The reference to the Humphrey case was to one of the cases where the NHS LA as paying party had challenged the Bill of Costs presented by the Firm and the matter had proceeded to detailed assessment before a District Judge as costs judge. The original Bill in that case, which claimed an hourly rate of £400 for all fee earners and a success fee of 100% was for £37,298. Following the detailed assessment on 17 April 2013, the Bill was reduced by DJ McIlwaine to £3,330.35, a 91% reduction. At [20.29] the SDT had cited his observation during the detailed assessment that it was a relatively straightforward matter and there was nothing complex about the case. At [20.30] the SDT had recorded what the District Judge had said in relation to the 100% success fee that it was: “with the greatest of respect, shall we say ambitious. I think the man on the Clapham Omnibus might put it slightly differently.” He reduced the success fee to 25%. The SDT also recorded that having awarded £3,330.36 in costs, the District Judge remarked “Blimey” when he was reminded that the original amount claimed by the Firm was £37,928.

10

Returning to [20.62] of the judgment in the present case, having referred to some of the expert evidence, the SDT continued:

“The Tribunal accepted that with the £400.00 hourly rate being contained in the CFA [i.e. the Conditional Fee Agreement between the Firm and its client], there was no breach of the costs rules in including that rate in the Bills.

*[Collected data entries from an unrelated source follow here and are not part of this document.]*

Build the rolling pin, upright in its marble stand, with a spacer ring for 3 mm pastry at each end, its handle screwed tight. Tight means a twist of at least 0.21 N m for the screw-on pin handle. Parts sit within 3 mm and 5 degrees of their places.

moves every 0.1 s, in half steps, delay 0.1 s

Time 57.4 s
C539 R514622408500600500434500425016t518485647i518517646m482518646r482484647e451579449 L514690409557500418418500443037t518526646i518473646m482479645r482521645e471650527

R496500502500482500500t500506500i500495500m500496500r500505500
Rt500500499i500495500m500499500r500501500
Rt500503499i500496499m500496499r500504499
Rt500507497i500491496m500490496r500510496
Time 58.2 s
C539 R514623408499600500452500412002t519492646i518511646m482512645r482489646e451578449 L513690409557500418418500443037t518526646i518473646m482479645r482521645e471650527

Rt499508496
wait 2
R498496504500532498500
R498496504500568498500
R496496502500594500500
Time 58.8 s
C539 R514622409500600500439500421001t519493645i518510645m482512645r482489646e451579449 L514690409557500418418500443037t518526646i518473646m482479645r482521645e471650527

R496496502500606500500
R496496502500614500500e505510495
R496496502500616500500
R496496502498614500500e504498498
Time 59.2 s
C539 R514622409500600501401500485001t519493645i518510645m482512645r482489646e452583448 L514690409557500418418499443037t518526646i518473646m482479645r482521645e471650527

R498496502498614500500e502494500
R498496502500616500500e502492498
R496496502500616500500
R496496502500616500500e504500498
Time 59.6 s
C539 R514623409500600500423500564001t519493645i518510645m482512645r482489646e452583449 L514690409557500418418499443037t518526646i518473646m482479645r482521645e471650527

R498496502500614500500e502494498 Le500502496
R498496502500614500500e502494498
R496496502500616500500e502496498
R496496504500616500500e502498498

However, the costs rules also required Bills to be proportionate. This was not a question of technical costs rules breaches; that had been conceded by the Applicant. The question was, as described by Mr James, an ethical one. The Tribunal agreed with DJ Besford's assessment that this was not a commercially negotiated rate. In fact, the rate was one which the clients knew they would never be required to pay given the system operated by the Firm. The Tribunal found that the First Respondent had set the rate at an artificially high level in the knowledge that the clients would not object, so that he could maximise costs without regard for the need for those costs to be reasonable and proportionate.”

11

The reference to DJ Besford was to one of the other District Judges sitting in Hull who had conducted detailed assessments of the Firm's costs, in particular Scott, in relation to which the SDT had cited at [20.36] his judgment dated 28 July 2014 which was highly critical of the Firm's conduct and Johnson, in relation to which the SDT had cited at length at [20.37] his judgment dated 23 September 2015, which was also highly critical of the Firm's conduct. In particular DJ Besford had said:

“…over a number of years I have assessed a significant number of [the Firm's] bills. My comments are based on that experience. … The bills often show that a number of fee earners have been involved. The fee earners are usually described as being ‘Fee Earner X (assisted by his/her team)’ or ‘Supervisor X’. Their status, using the guideline descriptions are...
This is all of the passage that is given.